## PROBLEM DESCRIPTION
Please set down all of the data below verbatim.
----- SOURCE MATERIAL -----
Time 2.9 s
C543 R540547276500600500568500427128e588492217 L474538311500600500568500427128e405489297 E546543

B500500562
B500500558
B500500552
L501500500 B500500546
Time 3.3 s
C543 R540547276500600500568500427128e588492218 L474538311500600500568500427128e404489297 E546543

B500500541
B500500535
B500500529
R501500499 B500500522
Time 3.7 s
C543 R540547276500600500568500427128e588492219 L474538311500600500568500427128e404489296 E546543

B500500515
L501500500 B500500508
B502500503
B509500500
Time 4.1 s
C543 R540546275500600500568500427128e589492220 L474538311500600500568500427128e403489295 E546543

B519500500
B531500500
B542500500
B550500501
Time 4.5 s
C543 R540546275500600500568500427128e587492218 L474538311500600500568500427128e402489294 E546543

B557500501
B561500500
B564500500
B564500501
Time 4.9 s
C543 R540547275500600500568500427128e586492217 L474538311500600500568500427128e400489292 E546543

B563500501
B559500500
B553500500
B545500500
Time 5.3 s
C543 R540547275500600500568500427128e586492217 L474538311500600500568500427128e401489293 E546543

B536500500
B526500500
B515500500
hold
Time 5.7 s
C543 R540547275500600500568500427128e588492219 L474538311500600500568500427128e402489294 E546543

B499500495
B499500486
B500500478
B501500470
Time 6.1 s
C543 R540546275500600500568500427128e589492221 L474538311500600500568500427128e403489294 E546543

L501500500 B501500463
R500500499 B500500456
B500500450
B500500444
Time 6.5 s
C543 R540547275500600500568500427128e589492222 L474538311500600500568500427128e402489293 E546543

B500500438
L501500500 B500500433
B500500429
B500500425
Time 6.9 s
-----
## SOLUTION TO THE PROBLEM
Time 2.9 s
C543 R540547276500600500568500427128e588492217 L474538311500600500568500427128e405489297 E546543

B500500562
B500500558
B500500552
L501500500 B500500546
Time 3.3 s
C543 R540547276500600500568500427128e588492218 L474538311500600500568500427128e404489297 E546543

B500500541
B500500535
B500500529
R501500499 B500500522
Time 3.7 s
C543 R540547276500600500568500427128e588492219 L474538311500600500568500427128e404489296 E546543

B500500515
L501500500 B500500508
B502500503
B509500500
Time 4.1 s
C543 R540546275500600500568500427128e589492220 L474538311500600500568500427128e403489295 E546543

B519500500
B531500500
B542500500
B550500501
Time 4.5 s
C543 R540546275500600500568500427128e587492218 L474538311500600500568500427128e402489294 E546543

B557500501
B561500500
B564500500
B564500501
Time 4.9 s
C543 R540547275500600500568500427128e586492217 L474538311500600500568500427128e400489292 E546543

B563500501
B559500500
B553500500
B545500500
Time 5.3 s
C543 R540547275500600500568500427128e586492217 L474538311500600500568500427128e401489293 E546543

B536500500
B526500500
B515500500
hold
Time 5.7 s
C543 R540547275500600500568500427128e588492219 L474538311500600500568500427128e402489294 E546543

B499500495
B499500486
B500500478
B501500470
Time 6.1 s
C543 R540546275500600500568500427128e589492221 L474538311500600500568500427128e403489294 E546543

L501500500 B501500463
R500500499 B500500456
B500500450
B500500444
Time 6.5 s
C543 R540547275500600500568500427128e589492222 L474538311500600500568500427128e402489293 E546543

B500500438
L501500500 B500500433
B500500429
B500500425
Time 6.9 s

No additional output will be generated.